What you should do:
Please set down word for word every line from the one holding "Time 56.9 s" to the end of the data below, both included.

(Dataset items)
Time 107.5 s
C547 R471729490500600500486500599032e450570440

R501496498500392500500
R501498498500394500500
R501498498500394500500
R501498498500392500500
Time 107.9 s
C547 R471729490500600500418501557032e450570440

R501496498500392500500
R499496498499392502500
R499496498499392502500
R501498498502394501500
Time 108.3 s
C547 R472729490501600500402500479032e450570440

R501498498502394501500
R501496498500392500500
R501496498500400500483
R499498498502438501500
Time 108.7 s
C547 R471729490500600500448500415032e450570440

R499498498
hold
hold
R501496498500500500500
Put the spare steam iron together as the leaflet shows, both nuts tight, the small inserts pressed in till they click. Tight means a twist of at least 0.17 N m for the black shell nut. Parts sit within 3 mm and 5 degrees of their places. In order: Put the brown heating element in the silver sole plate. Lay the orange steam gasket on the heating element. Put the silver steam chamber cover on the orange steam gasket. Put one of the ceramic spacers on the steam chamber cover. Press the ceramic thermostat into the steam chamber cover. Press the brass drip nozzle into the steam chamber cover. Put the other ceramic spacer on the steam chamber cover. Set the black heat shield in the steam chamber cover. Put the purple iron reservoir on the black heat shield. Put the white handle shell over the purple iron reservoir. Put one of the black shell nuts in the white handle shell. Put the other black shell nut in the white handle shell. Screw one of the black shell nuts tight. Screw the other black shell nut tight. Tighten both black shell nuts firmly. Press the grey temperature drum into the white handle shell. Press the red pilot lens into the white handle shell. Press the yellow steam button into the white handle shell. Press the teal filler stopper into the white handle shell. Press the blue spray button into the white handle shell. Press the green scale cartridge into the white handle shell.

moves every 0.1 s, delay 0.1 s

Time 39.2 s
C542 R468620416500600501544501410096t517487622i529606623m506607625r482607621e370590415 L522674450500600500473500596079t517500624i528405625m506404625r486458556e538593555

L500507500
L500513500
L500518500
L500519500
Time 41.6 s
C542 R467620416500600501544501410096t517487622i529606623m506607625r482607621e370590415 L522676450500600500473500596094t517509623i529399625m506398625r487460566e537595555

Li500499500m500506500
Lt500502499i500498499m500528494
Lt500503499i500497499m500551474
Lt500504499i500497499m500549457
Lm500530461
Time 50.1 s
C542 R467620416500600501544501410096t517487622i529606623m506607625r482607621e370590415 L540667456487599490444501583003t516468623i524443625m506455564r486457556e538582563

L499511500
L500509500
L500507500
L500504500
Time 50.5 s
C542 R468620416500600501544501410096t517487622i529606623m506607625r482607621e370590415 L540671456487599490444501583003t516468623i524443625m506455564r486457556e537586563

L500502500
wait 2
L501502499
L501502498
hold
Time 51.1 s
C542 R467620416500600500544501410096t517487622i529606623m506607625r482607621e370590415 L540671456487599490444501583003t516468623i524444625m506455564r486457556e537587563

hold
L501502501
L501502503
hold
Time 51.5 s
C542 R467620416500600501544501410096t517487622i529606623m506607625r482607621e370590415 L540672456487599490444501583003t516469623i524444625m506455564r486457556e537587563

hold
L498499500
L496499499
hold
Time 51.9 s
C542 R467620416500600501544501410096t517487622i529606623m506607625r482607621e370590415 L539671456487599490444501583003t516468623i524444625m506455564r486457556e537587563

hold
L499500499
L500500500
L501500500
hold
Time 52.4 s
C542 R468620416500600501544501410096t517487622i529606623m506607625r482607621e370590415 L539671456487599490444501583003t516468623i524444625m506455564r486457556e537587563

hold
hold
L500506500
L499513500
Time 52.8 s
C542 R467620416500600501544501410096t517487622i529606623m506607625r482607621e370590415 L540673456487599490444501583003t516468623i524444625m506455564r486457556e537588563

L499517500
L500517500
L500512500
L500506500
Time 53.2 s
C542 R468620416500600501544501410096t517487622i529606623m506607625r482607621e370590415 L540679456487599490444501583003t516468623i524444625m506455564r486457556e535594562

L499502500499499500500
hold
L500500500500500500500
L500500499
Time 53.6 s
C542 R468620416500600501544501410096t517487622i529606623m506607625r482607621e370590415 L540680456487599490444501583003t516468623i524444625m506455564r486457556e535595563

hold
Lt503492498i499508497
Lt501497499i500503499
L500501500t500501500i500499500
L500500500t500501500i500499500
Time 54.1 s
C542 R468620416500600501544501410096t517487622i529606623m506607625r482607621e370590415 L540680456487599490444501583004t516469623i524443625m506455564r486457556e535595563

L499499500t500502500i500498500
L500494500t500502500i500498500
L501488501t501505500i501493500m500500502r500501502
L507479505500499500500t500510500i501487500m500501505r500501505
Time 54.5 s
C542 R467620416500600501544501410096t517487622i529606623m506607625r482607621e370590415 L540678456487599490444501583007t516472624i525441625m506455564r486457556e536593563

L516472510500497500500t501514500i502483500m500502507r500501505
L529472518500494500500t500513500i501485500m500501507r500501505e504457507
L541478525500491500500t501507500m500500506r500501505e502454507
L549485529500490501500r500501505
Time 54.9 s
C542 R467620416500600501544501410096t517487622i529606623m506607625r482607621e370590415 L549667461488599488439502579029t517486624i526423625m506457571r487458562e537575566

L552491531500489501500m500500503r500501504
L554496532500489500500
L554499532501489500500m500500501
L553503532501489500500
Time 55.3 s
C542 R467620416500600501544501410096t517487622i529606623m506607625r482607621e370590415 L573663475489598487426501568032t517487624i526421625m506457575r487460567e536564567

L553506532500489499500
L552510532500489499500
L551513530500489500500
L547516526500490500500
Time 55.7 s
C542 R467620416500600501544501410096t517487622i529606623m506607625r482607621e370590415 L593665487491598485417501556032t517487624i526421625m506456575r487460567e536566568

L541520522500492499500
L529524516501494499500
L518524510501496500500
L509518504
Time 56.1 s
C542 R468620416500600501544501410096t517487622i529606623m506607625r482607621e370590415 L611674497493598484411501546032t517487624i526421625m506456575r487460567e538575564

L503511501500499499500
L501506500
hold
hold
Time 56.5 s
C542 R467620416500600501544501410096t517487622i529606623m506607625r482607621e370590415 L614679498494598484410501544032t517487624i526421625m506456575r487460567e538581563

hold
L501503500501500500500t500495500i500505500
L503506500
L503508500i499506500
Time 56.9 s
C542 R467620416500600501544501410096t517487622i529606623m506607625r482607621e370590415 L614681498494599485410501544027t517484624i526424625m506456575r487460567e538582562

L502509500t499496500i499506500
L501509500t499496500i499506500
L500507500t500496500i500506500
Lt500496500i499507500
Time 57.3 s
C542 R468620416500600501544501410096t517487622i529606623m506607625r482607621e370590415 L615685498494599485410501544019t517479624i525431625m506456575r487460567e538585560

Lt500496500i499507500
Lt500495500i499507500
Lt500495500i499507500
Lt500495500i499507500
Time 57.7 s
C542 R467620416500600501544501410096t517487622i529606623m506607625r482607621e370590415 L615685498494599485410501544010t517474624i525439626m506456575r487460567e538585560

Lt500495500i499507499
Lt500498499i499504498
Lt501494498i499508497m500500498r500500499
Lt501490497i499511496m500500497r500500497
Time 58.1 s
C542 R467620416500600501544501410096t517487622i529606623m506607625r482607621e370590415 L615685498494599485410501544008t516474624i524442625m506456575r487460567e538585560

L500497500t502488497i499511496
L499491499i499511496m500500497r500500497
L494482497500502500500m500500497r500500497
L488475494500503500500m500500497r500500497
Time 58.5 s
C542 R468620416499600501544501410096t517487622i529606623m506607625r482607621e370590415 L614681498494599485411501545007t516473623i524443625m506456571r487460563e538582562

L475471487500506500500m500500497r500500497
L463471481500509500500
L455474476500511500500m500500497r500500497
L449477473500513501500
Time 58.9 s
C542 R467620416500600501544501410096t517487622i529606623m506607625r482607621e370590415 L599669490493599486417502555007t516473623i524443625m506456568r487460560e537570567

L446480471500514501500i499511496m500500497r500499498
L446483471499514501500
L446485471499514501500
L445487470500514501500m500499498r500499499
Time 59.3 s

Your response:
Time 56.9 s
C542 R467620416500600501544501410096t517487622i529606623m506607625r482607621e370590415 L614681498494599485410501544027t517484624i526424625m506456575r487460567e538582562

L502509500t499496500i499506500
L501509500t499496500i499506500
L500507500t500496500i500506500
Lt500496500i499507500
Time 57.3 s
C542 R468620416500600501544501410096t517487622i529606623m506607625r482607621e370590415 L615685498494599485410501544019t517479624i525431625m506456575r487460567e538585560

Lt500496500i499507500
Lt500495500i499507500
Lt500495500i499507500
Lt500495500i499507500
Time 57.7 s
C542 R467620416500600501544501410096t517487622i529606623m506607625r482607621e370590415 L615685498494599485410501544010t517474624i525439626m506456575r487460567e538585560

Lt500495500i499507499
Lt500498499i499504498
Lt501494498i499508497m500500498r500500499
Lt501490497i499511496m500500497r500500497
Time 58.1 s
C542 R467620416500600501544501410096t517487622i529606623m506607625r482607621e370590415 L615685498494599485410501544008t516474624i524442625m506456575r487460567e538585560

L500497500t502488497i499511496
L499491499i499511496m500500497r500500497
L494482497500502500500m500500497r500500497
L488475494500503500500m500500497r500500497
Time 58.5 s
C542 R468620416499600501544501410096t517487622i529606623m506607625r482607621e370590415 L614681498494599485411501545007t516473623i524443625m506456571r487460563e538582562

L475471487500506500500m500500497r500500497
L463471481500509500500
L455474476500511500500m500500497r500500497
L449477473500513501500
Time 58.9 s
C542 R467620416500600501544501410096t517487622i529606623m506607625r482607621e370590415 L599669490493599486417502555007t516473623i524443625m506456568r487460560e537570567

L446480471500514501500i499511496m500500497r500499498
L446483471499514501500
L446485471499514501500
L445487470500514501500m500499498r500499499
Time 59.3 s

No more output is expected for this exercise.